Defendant moves to dismiss: (a) plaintiff's claim for breach of implied warranty of merchantability; (b) plaintiff's UCL claim and her restitution claim under the UCL; and (c) plaintiff's claim for violation of the CLRA.
a. Implied Warranty of Merchantability
Defendant first moves to dismiss plaintiff's breach of implied warranty of merchantability claim because plaintiff fails to allege privity as required.*fn1 Defendant contends that vertical privity of contract is required to state a claim for breach of implied warranty. See Mot. at 4 (citing U.S. Roofing, Inc. v. Credit Alliance Corp., 228 Cal.App.3d 1431, 1441 (1991)). Defendant claims vertical privity is lacking here and no recognized exception to the privity rule exists. Id. at 4-5. Defendant argues that the lack of privity or exception to the privity rule requires dismissal of plaintiff's claim with prejudice. Id. at 6. Plaintiff contends, in opposition, that this case fits within an exception to the privity rule. Opp. at 16 (citing Collum v. Pope & Talbot, 135 Cal.App.2d 653, 657 (1955); In re HP Inkjet Printer Litig., 2006 WL 563048 *6 (N.D.Cal. Mar. 7, 2006); Atkinson v. Elk Corp. of Texas, 152 Cal.App.4th 212, 229 (2006); Seeley v. White Motor Co., 63 Cal.2d 9, 15 (1965)). According to plaintiff, an exception to the privity rule exists where there is reliance upon a manufacturer's warranty representation in its labels or advertising materials. Id. Plaintiff claims this case fits that exception. Id.
In reply, defendant argues that the exception upon which plaintiff rests applies only to claims for breach of express warranty.
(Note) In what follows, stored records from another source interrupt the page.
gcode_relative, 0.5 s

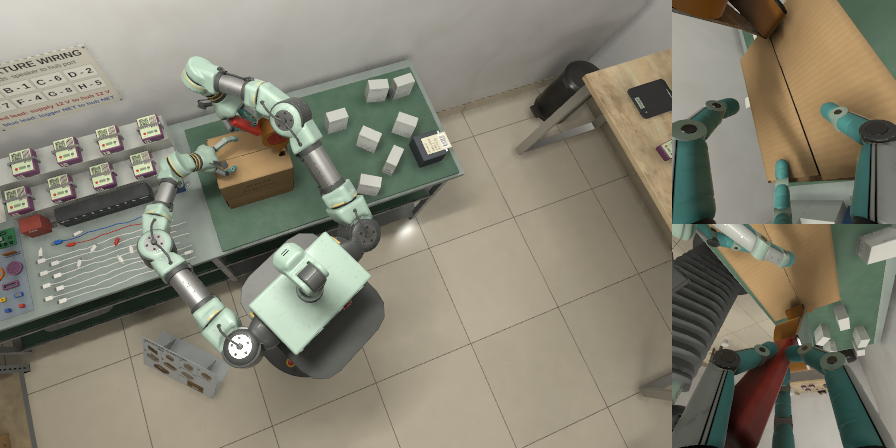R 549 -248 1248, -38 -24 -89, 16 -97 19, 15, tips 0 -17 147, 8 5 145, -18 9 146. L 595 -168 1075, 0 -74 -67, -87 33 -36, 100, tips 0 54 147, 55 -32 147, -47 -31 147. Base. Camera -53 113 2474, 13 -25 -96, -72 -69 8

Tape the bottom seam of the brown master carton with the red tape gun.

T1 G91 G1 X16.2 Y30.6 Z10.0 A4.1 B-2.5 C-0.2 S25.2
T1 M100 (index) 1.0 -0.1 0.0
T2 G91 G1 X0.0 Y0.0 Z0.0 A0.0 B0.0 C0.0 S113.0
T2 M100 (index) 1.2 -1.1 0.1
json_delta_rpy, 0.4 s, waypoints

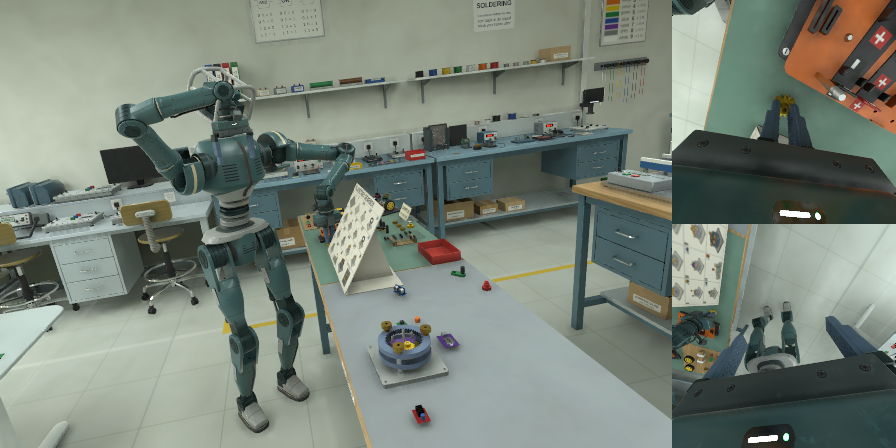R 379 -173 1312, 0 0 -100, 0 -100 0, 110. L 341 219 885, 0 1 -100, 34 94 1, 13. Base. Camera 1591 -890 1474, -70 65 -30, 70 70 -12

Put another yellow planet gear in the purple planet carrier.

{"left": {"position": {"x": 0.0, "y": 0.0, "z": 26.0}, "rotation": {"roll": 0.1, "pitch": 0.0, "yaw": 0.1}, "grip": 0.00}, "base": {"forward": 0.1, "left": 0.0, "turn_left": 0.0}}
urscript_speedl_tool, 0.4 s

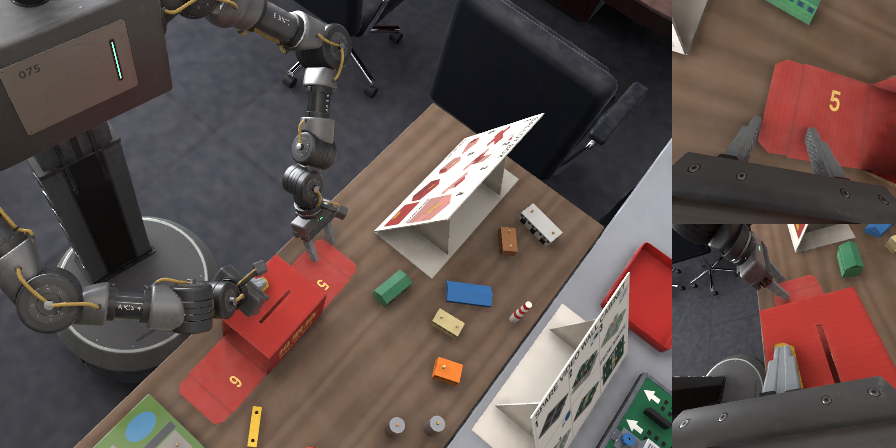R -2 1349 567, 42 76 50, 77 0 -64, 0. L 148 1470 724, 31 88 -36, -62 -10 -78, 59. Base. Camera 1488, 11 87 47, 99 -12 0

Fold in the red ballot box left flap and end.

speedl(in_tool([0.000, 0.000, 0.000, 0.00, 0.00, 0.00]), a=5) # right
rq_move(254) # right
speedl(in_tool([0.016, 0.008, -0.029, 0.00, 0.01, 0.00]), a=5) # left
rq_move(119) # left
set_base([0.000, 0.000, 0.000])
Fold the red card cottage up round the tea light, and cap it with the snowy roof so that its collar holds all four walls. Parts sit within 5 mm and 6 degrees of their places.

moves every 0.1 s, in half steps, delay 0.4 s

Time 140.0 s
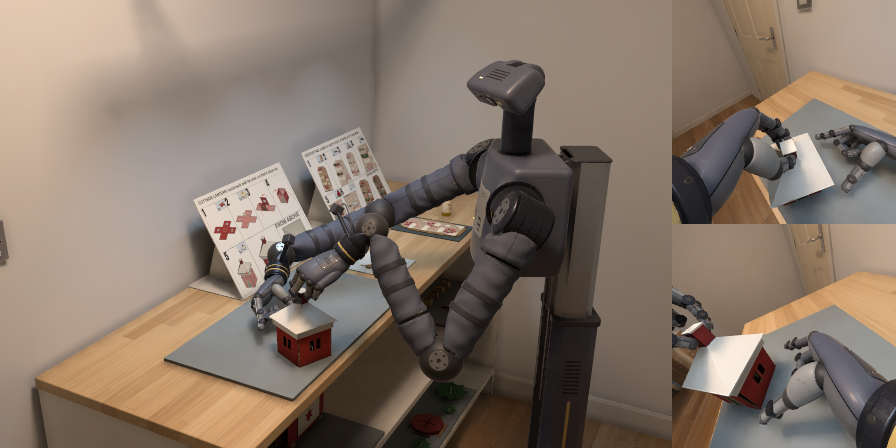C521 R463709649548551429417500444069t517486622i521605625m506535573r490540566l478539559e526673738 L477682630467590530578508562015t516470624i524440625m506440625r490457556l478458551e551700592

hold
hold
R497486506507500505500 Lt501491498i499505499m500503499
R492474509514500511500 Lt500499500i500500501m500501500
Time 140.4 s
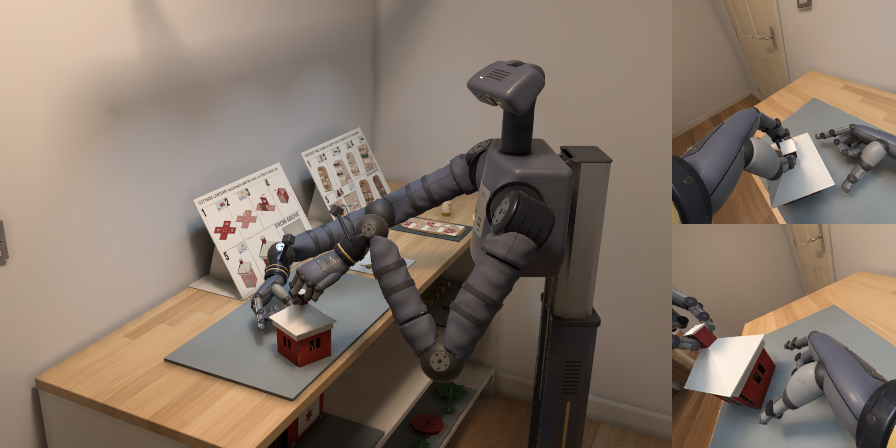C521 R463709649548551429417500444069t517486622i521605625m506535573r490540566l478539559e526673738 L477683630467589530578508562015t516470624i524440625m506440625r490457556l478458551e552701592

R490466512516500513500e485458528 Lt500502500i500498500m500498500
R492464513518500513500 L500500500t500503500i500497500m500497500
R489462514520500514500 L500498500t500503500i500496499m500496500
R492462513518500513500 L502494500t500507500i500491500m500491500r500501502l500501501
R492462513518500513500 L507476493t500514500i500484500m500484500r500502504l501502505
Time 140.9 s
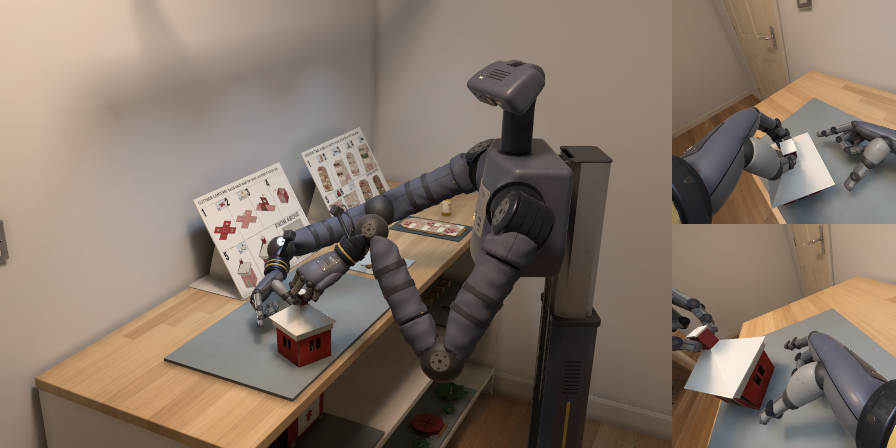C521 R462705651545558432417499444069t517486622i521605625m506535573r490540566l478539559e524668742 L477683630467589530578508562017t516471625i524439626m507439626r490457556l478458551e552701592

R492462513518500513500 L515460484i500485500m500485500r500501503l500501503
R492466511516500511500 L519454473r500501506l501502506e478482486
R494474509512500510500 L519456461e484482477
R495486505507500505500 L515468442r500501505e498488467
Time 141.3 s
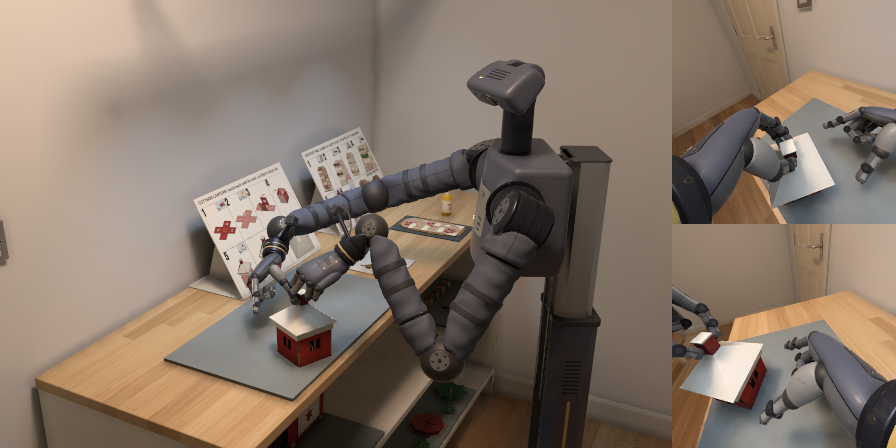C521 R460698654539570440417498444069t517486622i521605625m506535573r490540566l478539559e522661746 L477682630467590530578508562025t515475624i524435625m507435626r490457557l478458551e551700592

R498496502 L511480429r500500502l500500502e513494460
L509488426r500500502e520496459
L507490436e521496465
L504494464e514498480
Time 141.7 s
Reply at 1-2. After a careful review of the case authority cited, this Court agrees with defendant. Two of the cases cited by plaintiff explicitly limited the manufacturer's warranty exception to express warranty claims. See Collum, 135 Cal.App.2d at 657 (the manufacturer's warranty exception allows "recovery from the manufacturer ... on the theory of express warranty without a showing of privity."); Seeley, 63 Cal.2d at 14 (the manufacturer's warranty exception to the privity rule "is applicable only to express warranties. ..."). Although the HP Injet Printer court found no privity requirement for an implied warranty claim under the manufacturers' warranty exception, the court contradictorily supported its finding by citing to a California appellate decision explicitly limiting the exception to express warranty claims. See In re HP Injet Printer Litig., 2006 WL 563048 at *6 (citing Fieldstone Co. v. Briggs Plumbing Prods., Inc., 54 Cal.App.4th 357, 369, 371 (1997)). The Atkinson case provides no support for plaintiff's contention because the court merely indicated, in dicta, that the privity requirement might be relaxed if the dismissed implied warranty claim were brought alongside a related express warranty claim. Id., 142 Cal.App.4th at 232. Thus, this Court finds none of the case authority cited by plaintiff supports her theory. This Court's own independent research has also failed to unearth any support for plaintiff's contention. Therefore, this Court finds plaintiff's reliance upon the manufacturer's warranty exception to avoid dismissal based on lack of privity is unavailing. Accordingly, plaintiff's claim for breach of implied warranty of merchantability must be dismissed pursuant to Rule 12(b)(6) for failure to allege privity.